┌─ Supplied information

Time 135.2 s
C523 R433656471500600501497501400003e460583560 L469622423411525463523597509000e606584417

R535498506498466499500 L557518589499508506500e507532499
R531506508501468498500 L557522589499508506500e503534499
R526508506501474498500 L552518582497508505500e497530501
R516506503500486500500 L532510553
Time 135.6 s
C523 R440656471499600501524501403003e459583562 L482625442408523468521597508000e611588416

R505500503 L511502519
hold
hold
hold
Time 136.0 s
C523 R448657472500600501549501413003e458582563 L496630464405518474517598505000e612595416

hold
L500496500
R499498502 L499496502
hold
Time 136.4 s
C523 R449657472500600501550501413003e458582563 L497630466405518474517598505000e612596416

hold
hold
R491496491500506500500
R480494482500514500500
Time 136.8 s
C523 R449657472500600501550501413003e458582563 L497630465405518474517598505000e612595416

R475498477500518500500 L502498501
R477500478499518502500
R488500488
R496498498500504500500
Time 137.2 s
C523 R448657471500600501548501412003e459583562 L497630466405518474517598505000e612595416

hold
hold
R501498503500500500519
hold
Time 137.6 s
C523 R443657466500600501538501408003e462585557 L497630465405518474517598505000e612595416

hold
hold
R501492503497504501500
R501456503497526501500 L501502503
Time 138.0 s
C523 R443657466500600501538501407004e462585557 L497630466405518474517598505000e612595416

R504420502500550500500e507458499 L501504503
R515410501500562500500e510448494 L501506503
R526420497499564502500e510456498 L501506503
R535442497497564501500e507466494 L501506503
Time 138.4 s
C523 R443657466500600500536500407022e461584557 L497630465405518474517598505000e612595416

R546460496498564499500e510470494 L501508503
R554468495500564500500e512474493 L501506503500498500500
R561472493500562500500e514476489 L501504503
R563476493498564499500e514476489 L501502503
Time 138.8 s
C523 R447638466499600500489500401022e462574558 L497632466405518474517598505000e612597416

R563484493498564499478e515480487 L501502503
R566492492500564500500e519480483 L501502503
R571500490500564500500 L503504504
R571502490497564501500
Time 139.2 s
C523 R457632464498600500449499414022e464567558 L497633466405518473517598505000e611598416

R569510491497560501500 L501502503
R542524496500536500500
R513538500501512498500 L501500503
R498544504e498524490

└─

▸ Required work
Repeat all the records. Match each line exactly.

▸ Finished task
Time 135.2 s
C523 R433656471500600501497501400003e460583560 L469622423411525463523597509000e606584417

R535498506498466499500 L557518589499508506500e507532499
R531506508501468498500 L557522589499508506500e503534499
R526508506501474498500 L552518582497508505500e497530501
R516506503500486500500 L532510553
Time 135.6 s
C523 R440656471499600501524501403003e459583562 L482625442408523468521597508000e611588416

R505500503 L511502519
hold
hold
hold
Time 136.0 s
C523 R448657472500600501549501413003e458582563 L496630464405518474517598505000e612595416

hold
L500496500
R499498502 L499496502
hold
Time 136.4 s
C523 R449657472500600501550501413003e458582563 L497630466405518474517598505000e612596416

hold
hold
R491496491500506500500
R480494482500514500500
Time 136.8 s
C523 R449657472500600501550501413003e458582563 L497630465405518474517598505000e612595416

R475498477500518500500 L502498501
R477500478499518502500
R488500488
R496498498500504500500
Time 137.2 s
C523 R448657471500600501548501412003e459583562 L497630466405518474517598505000e612595416

hold
hold
R501498503500500500519
hold
Time 137.6 s
C523 R443657466500600501538501408003e462585557 L497630465405518474517598505000e612595416

hold
hold
R501492503497504501500
R501456503497526501500 L501502503
Time 138.0 s
C523 R443657466500600501538501407004e462585557 L497630466405518474517598505000e612595416

R504420502500550500500e507458499 L501504503
R515410501500562500500e510448494 L501506503
R526420497499564502500e510456498 L501506503
R535442497497564501500e507466494 L501506503
Time 138.4 s
C523 R443657466500600500536500407022e461584557 L497630465405518474517598505000e612595416

R546460496498564499500e510470494 L501508503
R554468495500564500500e512474493 L501506503500498500500
R561472493500562500500e514476489 L501504503
R563476493498564499500e514476489 L501502503
Time 138.8 s
C523 R447638466499600500489500401022e462574558 L497632466405518474517598505000e612597416

R563484493498564499478e515480487 L501502503
R566492492500564500500e519480483 L501502503
R571500490500564500500 L503504504
R571502490497564501500
Time 139.2 s
C523 R457632464498600500449499414022e464567558 L497633466405518473517598505000e611598416

R569510491497560501500 L501502503
R542524496500536500500
R513538500501512498500 L501500503
R498544504e498524490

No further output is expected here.